To date, the majority of prior research in children has examined differences in hippocampal volume between children with obesity and those with healthy weight ((7, 33)), yet very little is known about hippocampal health in children and adolescents across the weight range. One study of 120 children and adolescents with BMI in the underweight (3% of sample; BMI < 5th percentile), healthy weight (67% of sample; BMI, 5th to 84th percentile), overweight (12% of sample; BMI, 85th to 95th percentile), and obesity (17% of sample, BMI > 95th percentile) categories showed that higher BMI percentile was associated with smaller gray matter volumes in frontal and limbic brain regions, including the hippocampus, parahippocampus, amygdala, cingulate, and cerebellum ((34)). Because of the limited number of studies available thus far, additional research on the effects of weight among youth across the weight range is warranted, particularly during crucial neurodevelopmental periods such as adolescence.
Four studies have examined the association between weight or factors related to obesity and hippocampal structure in adolescents ((8-11)). However, three of the four studies focused their analyses on insulin resistance ((10)), metabolic syndrome ((11)), and type 2 diabetes as well as their effects on the hippocampus ((8)) rather than body weight alone. Although the fourth study focused on the effects of excess weight on the hippocampus ((9)), it included only 52 adolescents, with unequal groups (69% had overweight or obesity relative to 31% with healthy weight). Adolescence is a time of significant brain maturation and reorganization in several regions, including the limbic system (e.g., the hippocampus) ((12, 35)). Indeed, adolescence is associated with higher levels of neurogenesis in the hippocampus, and disruptions of neurogenesis during this critical period could lead to long-lasting changes into adulthood ((12)). Thus, a better understanding of the association between weight and brain development during adolescence is imperative.

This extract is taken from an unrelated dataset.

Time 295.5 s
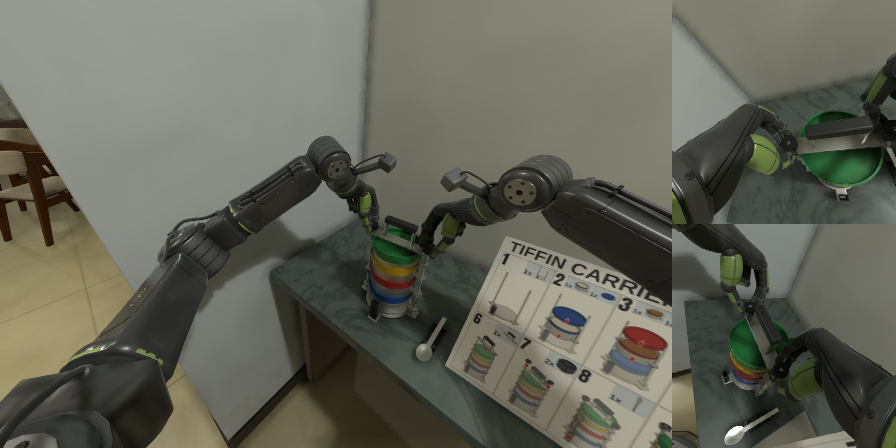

The current study aimed to examine whether differences in hippocampal volume and T2-weighted signal intensity (i.e., alterations in tissue properties) can be seen in a diverse sample of adolescents across the weight range. We hypothesized that a greater standardized BMI (BMIz) score would be negatively associated with total hippocampal volume. In addition, prior research has shown that hippocampal gliosis can lead to increased T2-weighted signal intensity within the hippocampus ((31, 32)). Because obesity-related factors (i.e., high-fat diet) are associated with hippocampal inflammation ((20, 21)), we hypothesized that BMIz would be positively associated with T2-weighted signal intensity in the hippocampus. Based on prior studies showing laterality of findings ((7, 33)), we chose to examine the associations between BMIz and volume and T2-weighted signal intensity in the left and right hippocampi separately.
Methods
Participants
Participants were part of the Pediatric Imaging, Neurocognition, and Genetics (PING) Project. As described previously ((36)), PING participants were recruited through local postings and outreach activities in the greater metropolitan areas of Baltimore, Maryland; Boston, Massachusetts; Honolulu, Hawaii; New Haven, Connecticut; New York, New York; and Los Angeles, Sacramento and San Diego, California. Inclusion criteria for the entire PING sample included being between the ages of 3 and 20 years and fluent in English. Exclusion criteria included neurological disorders, history of head trauma, preterm birth < 36 weeks, diagnosis of an autism spectrum disorder, bipolar disorder, or schizophrenia, mental retardation, pregnancy, prenatal substance exposure with daily illicit drug use by the mother for more than one trimester, and contraindications for magnetic resonance imaging (MRI).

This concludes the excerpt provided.